If after consulting the logs, you still require a more intimate interaction with your production application, then you need to leverage remsh to your node. If you use distillery, you would configure the cookie and the node name of your production application with your release like this:

inside rel/confix.exs, set cookie:

environment :prod do
  set include_erts: false
  set include_src: false
  set cookie: :"my_cookie"
end

and under rel/templates/vm.args.eex you set variables:

-name <%= node_name %>
-setcookie <%= release.profile.cookie %>

and inside rel/config.exs, you set release like this:

release :my_app do
  set version: "0.1.0"

  set overlays: [
    {:template, "rel/templates/vm.args.eex", "releases/<%= release_version %>/vm.args"}
  ]

  set overlay_vars: [
    node_name: "[email protected]",
  ]

Then you can directly connect to your production node running inside docker by first ssh-ing inside the EC2-instance that houses the docker container, and run the following:

CONTAINER_ID=$(sudo docker ps --format '{{.ID}}')
sudo docker exec -it $CONTAINER_ID bash -c "iex --name [email protected] --cookie my_cookie"

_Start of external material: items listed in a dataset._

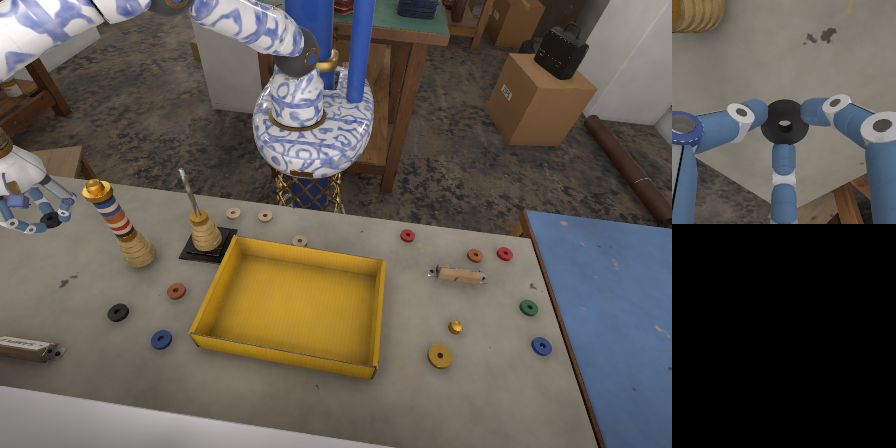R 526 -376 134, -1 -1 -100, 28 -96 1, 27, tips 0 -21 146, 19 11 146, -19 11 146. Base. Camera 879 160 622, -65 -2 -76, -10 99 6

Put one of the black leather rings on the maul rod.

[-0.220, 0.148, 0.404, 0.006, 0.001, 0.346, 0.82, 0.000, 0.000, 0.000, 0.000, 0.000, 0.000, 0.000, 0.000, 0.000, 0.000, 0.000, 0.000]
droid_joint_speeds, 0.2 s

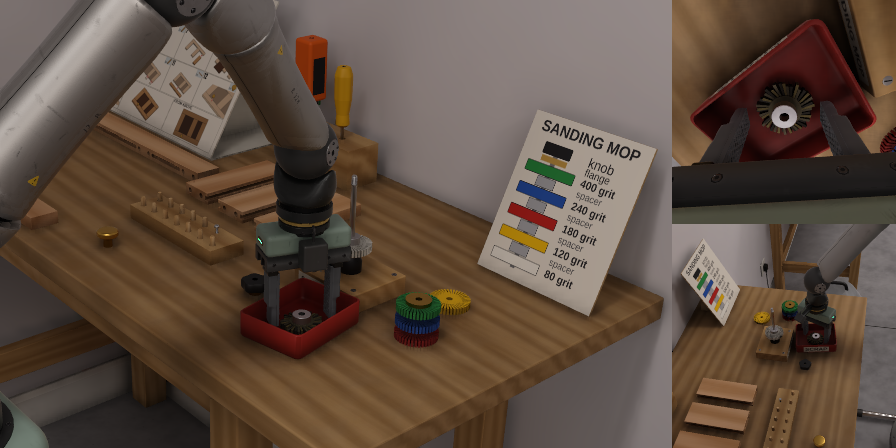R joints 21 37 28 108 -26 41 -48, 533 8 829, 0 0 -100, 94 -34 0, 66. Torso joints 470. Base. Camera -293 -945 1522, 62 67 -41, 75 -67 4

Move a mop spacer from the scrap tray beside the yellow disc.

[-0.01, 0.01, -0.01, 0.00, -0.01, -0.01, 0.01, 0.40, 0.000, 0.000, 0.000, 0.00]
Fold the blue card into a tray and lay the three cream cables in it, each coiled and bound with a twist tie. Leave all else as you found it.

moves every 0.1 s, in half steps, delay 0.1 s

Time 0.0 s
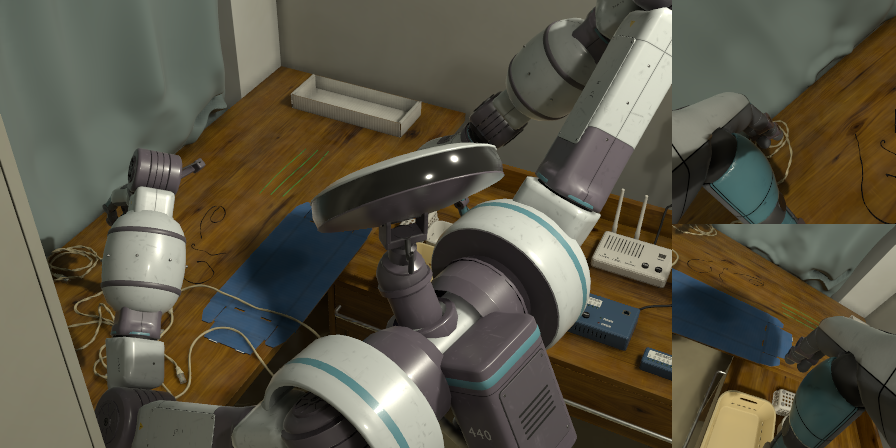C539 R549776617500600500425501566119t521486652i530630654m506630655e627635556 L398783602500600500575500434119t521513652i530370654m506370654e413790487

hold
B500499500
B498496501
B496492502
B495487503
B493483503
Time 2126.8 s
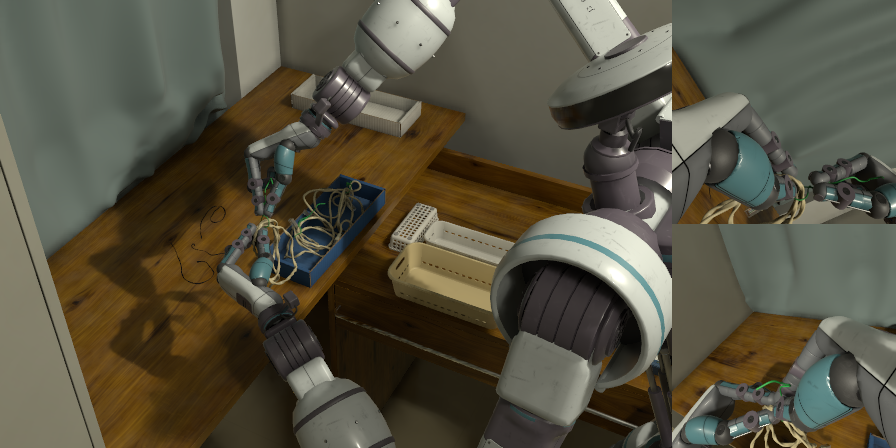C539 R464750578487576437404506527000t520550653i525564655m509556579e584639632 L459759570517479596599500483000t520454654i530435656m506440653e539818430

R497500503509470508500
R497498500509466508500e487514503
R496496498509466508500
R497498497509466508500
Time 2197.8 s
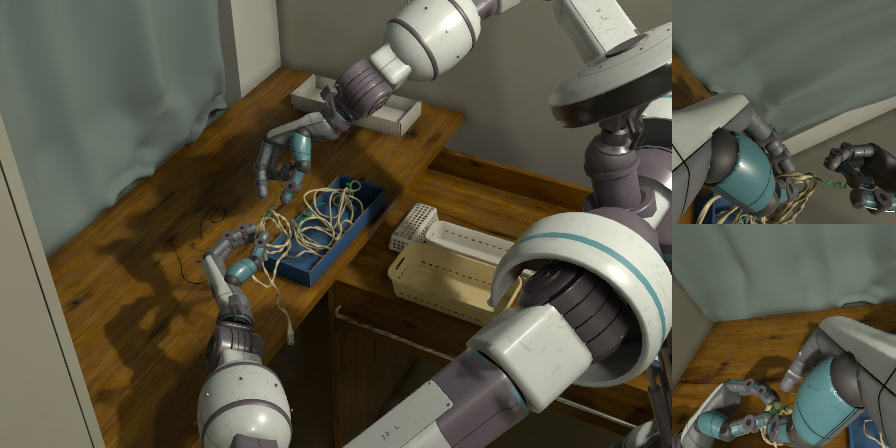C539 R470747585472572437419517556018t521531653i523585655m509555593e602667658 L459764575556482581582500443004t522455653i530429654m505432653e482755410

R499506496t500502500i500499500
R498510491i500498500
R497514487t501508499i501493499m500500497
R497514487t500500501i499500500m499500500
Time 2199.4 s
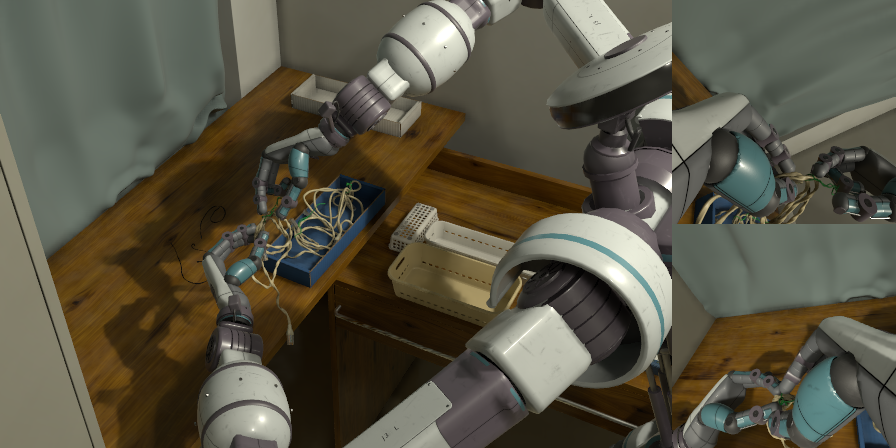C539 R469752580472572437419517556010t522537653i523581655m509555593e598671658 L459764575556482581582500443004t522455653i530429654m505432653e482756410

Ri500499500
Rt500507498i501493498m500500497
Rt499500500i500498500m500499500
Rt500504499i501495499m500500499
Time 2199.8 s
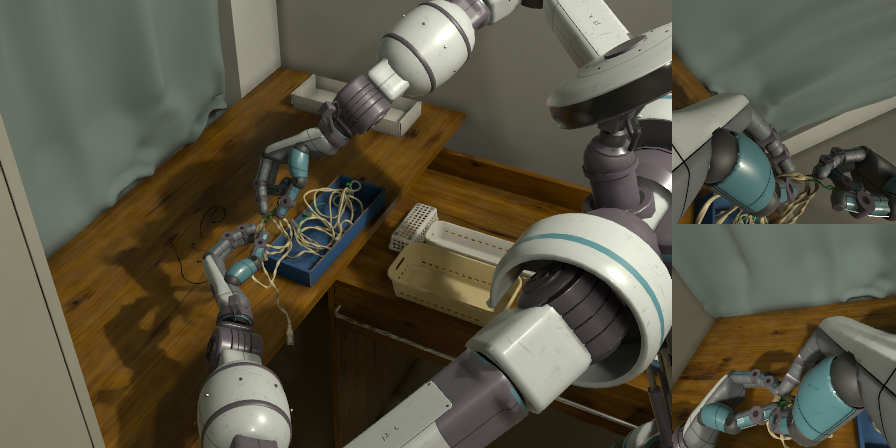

Once inside, you can then try to poke around or if need be, at your own peril inject modified code dynamically of the module you would like to inspect. An easy way to do that would be to create a file inside the container and to invoke a Node.spawn_link target_node, fn Code.eval_file(file_name, path) end

In the case your production node is already running and you do not know the cookie, you can go inside your running container and do a ps aux > t.log and do a cat t.log to figure out what random cookie has been applied and use accordingly.

Docker serves as an impediment to the way epmd is able to communicate with other nodes. The best therefore would be to rather create your own AWS AMI image using Packer and do bare metal deployments instead.

Amazon has recently released a new feature to AWS ECS, AWS VPC Networking Mode, which perhaps may facilitate inter-container epmd communication and thus connecting to your node directly. I have not tried it out as yet, I may be wrong.

In the case that you are running on a provider other than AWS, then figuring out how to get easy access to your remote logs with some SSM agent or some other service is a must.

votes

I would recommend using some sort of exception handling tools, so far I am having great experiences on Sentry.